Other than for extraordinary events such as change of control and defined assets sales, the 4.75% Issuer is not required to make mandatory redemption or sinking fund payments on the 4.75% Notes. The 4.75% Notes are redeemable, in whole or in part, at any time on or after May 30, 2018 at the redemption prices specified in the 4.75% Indenture. The 4.75% Issuer may redeem some or all of the 4.75% Notes at any time prior to May 30, 2018, at a redemption price equal to 100% of the principal amount of the 4.75% Notes redeemed, plus accrued and unpaid interest to the redemption date and an Applicable Premium as specified in the 4.75% Indenture and all additional amounts (if any) then due or which will become due on the redemption date as a result of the redemption or otherwise (subject to the rights of holders on the relevant record dates to receive interest due on the relevant interest payment date and additional amounts (if any) in respect thereof).

As of July 2, 2016, the Company believes it is in compliance with all of the financial covenants under the Amended Credit Agreement, as well as all of the other covenants contained in the Amended Credit Agreement, the 5.375% Indenture and the 4.75% Indenture. 

(8)
Income Taxes
 
The Company has provided income taxes for the three and six month periods ended July 2, 2016 and July 4, 2015, based on its estimate of the effective tax rate for the entire 2016 and 2015 fiscal years. The Company’s estimated annual effective tax rate is based on forecasts of income by jurisdiction, permanent differences between book and tax income, including Subpart F income and biofuel tax incentives, the relative proportion of income and losses by jurisdiction, and statutory income tax rates.
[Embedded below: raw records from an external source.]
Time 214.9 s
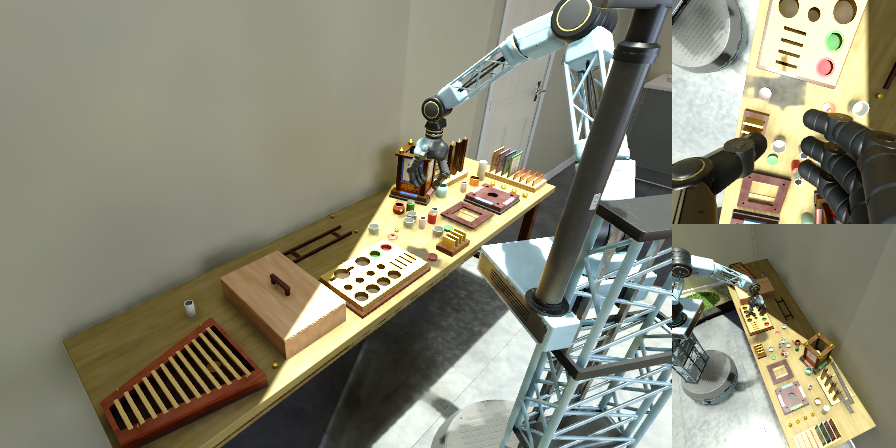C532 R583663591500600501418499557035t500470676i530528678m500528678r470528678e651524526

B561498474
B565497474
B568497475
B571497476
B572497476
Discrete events such as the assessment of the ultimate outcome of tax audits, audit settlements, recognizing previously unrecognized tax benefits due to the lapsing of statutes of limitation, recognizing or derecognizing deferred tax assets due to projections of income or loss and changes in tax laws are recognized in the period in which they occur.
 
Deferred tax assets and liabilities are measured using enacted tax rates expected to apply to taxable income in the years in which those temporary differences are expected to be recovered or settled.  The effect on deferred tax assets and liabilities of a change in tax rates is recognized in income in the period that includes the enactment date. The Company expects to indefinitely reinvest the earnings of its foreign subsidiaries outside of the United States and has generally not provided deferred income taxes on the accumulated earnings of its foreign subsidiaries.

The Company periodically assesses whether it is more likely than not that it will generate sufficient taxable income to realize its deferred income tax assets.  In making this determination, the Company considers all available positive and negative evidence and makes certain assumptions.  The Company considers, among other things, its deferred tax liabilities, the overall business environment, its historical earnings and losses, current industry trends and its outlook for future years.  Certain VION Companies acquired as part of the VION Acquisition have deferred tax assets for tax loss carryforwards, and the Company has recorded valuation allowances in respect to those losses to the extent it has been determined that it is not more likely than not that the deferred tax assets will be realized.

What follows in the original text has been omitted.